Backs `filing_search`. SEC requires a contact email in the request User-Agent — there is **no API key**.

**Step 1**: No registration. SEC asks only that automated requests identify a contact email.

**Step 2**: Configure

```bash
export EDGAR_CONTACT_EMAIL=you@example.com
```

**Notes**: Falls back to `OPENALEX_EMAIL` if `EDGAR_CONTACT_EMAIL` is unset; `filing_search` registers only when one of the two is set. Returns recent filings or, with `facts=true`, structured XBRL company facts passed through exactly as filed.

### CourtListener (US Case Law)

Backs `legal_search`. Works **keyless** — `legal_search` is always available. An optional token raises the rate limit.

**Step 1**: (Optional) Register at [courtlistener.com](https://www.courtlistener.com) and create an API token in your account settings.

**Step 2**: Configure (optional)

```bash
export COURTLISTENER_API_TOKEN=your-token
```

**Notes**: Without a token, roughly 100 requests/day; a token raises this to ~5000/day. Coverage is US federal and state court opinions.

### World Bank + OECD + Eurostat (keyless) + FRED (key)

`econ_search` is backed by four providers. **World Bank Open Data**, **OECD**, and **Eurostat** are all keyless and always available. **FRED** (Federal Reserve Economic Data) adds 800K+ US macro series and needs a free key.

- World Bank (`provider: worldbank`) — global development indicators for 200+ economies, scope by `country`
- OECD (`provider: oecd`) — OECD economy indicators via SDMX
- Eurostat (`provider: eurostat`) — European official statistics
- FRED (`provider: fred`) — US macro series (GDP, CPI, unemployment, rates)

So `econ_search` works out of the box (World Bank, OECD, Eurostat); add the FRED key to also reach US macro series.

**FRED — Step 1**: Request a free key at [fred.stlouisfed.org](https://fred.stlouisfed.org/docs/api/api_key.html) (sign in → My Account → API Keys).

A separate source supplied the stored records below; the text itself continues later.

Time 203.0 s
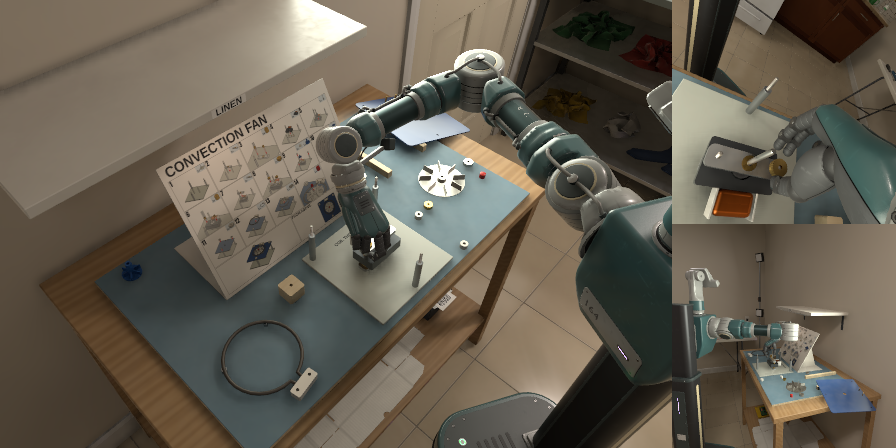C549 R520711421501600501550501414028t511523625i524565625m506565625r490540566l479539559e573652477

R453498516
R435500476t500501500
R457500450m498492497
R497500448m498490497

**FRED — Step 2**: Configure

```bash
export FRED_API_KEY=your-fred-key
```

**Notes**: World Bank, OECD, and Eurostat require no configuration. FRED is enabled by `FRED_API_KEY`. Observation values pass through exactly as each source returns them — no rounding; the FRED key is sent as a query param and never logged.

### ClinicalTrials.gov (Clinical Trials)

Backs `clinical_search`. Works **keyless** — `clinical_search` is always available. No registration or API key.

**Notes**: Queries the ClinicalTrials.gov v2 API (NIH registry of 400K+ studies). Returns trial registrations as typed data (status, phase, sponsor, conditions, interventions, results availability); read the full record via `scrape_page` on the returned `url`. Discovery + primary-source retrieval only — not medical advice.

### Internet Archive — Save Page Now (Optional, for `archive_source`)

The `archive_source` tool triggers an Internet Archive Save Page Now (SPN) capture. It works **keyless** by default — no registration is required. An optional S3-style key pair raises the rate limit and improves capture reliability for high-volume use.

**Step 1**: (Optional) Sign in at [archive.org/account/s3.php](https://archive.org/account/s3.php) to generate an access/secret key pair.

**Step 2**: Configure (both are optional)

```bash
export IA_ACCESS_KEY=your-ia-access-key
export IA_SECRET_KEY=your-ia-secret-key
```

**Notes**: Both keys are required together — set neither or both. Values are never logged or included in error messages. Keyless SPN is sufficient for occasional archiving; keys are recommended for production deployments that archive frequently.